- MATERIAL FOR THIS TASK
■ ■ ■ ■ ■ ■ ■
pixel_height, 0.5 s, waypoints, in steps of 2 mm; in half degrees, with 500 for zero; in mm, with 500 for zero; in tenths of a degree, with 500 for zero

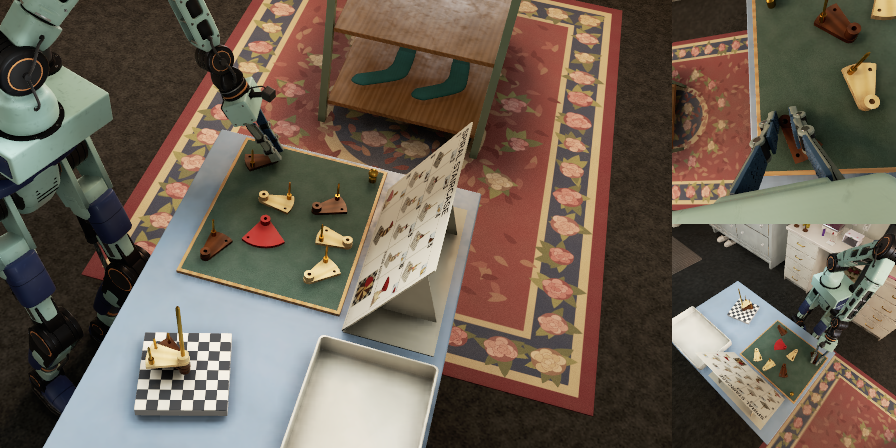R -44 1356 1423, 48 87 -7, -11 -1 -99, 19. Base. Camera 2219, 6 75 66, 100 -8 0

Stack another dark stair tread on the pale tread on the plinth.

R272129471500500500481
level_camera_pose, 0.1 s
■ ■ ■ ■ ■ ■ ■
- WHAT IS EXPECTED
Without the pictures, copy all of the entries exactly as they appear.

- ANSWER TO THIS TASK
pixel_height, 0.5 s, waypoints, in steps of 2 mm; in half degrees, with 500 for zero; in mm, with 500 for zero; in tenths of a degree, with 500 for zero

R -44 1356 1423, 48 87 -7, -11 -1 -99, 19. Base. Camera 2219, 6 75 66, 100 -8 0

Stack another dark stair tread on the pale tread on the plinth.

R272129471500500500481
level_camera_pose, 0.1 s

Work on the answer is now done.